Das Hinzuziehen von Experten, wie z.B. eines zertifizierten Fachverarbeiters für WDVS, spart laut Hecht und Hanke Kosten, Zeit und Nerven. Die meisten Bauschäden entstehen aufgrund unsachgemäßer Verarbeitung. Die QG WDS bietet in Kooperation mit Österreichs BAUakademien seit 2008 Schulungen zum zertifizierten Fachverarbeiter an. Auch wenn die Zahl der Kursteilnehmer steigt, äußerte Hanke den Wunsch: „Wir benötigen dringend mehr Nachfrage von Seiten der Auftraggeber, privat und öffentlich.“ In Kürze wird eine Online-Datenbank verfügbar sein, die die österreichischen Betriebe mit geschulten Handwerkern umfasst.

 

Die vermeintliche Übervorteilung von Nutzern durch die Industrie komme vielfach daher, so Hecht, weil oft pauschale Aussagen getroffen würden − dies müsse kritisch betrachtet werden. Äußern sich Bewohner sanierter und gedämmter Gebäude zu fehlender Kostenersparnis, können Gründe dafür falsch gesetzte Maßnahmen und falsche Versprechungen sein. Hier hilft eine kompetente Planung im Vorfeld. „Berichte über Gebäude mit einer Bestätigung des geplanten positiven Effektes sind eben nicht reißerisch“, interpretiert Hecht und verweist dafür auf die gekürten Objekte des Ethouse Awards.

 

Hintergrund der Jahreskampagne bildet der Ethouse Award, der von der QG WDS jährlich ausgeschrieben und 2014 zum siebten Mal vergeben wird.
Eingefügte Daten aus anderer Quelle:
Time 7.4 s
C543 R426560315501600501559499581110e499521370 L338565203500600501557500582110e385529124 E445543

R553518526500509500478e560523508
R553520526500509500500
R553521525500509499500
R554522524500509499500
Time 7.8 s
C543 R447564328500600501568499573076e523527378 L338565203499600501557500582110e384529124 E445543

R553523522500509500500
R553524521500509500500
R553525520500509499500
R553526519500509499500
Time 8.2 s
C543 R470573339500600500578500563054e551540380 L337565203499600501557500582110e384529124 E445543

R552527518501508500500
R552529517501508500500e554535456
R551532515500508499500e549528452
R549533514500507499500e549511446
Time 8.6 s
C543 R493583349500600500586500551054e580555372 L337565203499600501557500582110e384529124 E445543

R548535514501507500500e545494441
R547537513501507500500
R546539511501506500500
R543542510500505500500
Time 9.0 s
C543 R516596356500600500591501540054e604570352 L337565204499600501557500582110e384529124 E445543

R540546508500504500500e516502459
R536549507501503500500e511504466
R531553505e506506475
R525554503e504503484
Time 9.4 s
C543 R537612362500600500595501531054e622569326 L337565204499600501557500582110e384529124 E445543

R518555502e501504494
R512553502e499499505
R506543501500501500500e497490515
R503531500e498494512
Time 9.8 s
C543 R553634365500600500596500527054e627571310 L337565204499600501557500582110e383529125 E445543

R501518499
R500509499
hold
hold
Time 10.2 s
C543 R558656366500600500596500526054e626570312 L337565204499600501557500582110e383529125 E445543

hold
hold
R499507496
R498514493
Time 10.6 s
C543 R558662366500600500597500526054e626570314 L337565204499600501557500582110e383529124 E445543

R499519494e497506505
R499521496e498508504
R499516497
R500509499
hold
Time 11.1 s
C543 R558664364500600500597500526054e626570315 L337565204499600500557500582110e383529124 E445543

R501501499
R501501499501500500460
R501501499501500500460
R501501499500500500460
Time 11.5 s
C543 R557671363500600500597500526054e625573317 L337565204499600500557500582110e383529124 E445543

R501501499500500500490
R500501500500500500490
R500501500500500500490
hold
Der Architekturpreis prämiert Sanierungsprojekte, die den Energieverbrauch optimiert haben und sich durch eine gute Gestaltung auszeichnen. Damit dem Architekturwettbewerb mehr Aufmerksamkeit zukommt, wurde die mystische Zahl sieben herangezogen, da sich um Wärmedämmung viele Mythen ranken. Die QG WDS stellt mit je 7 Dämm-Tugenden und Dämm-Mythen (oder Sünden) dar, was in Medien kursiert und die Wahrnehmung von Wärmedämmung beeinflusst. Diese sind online abrufbar.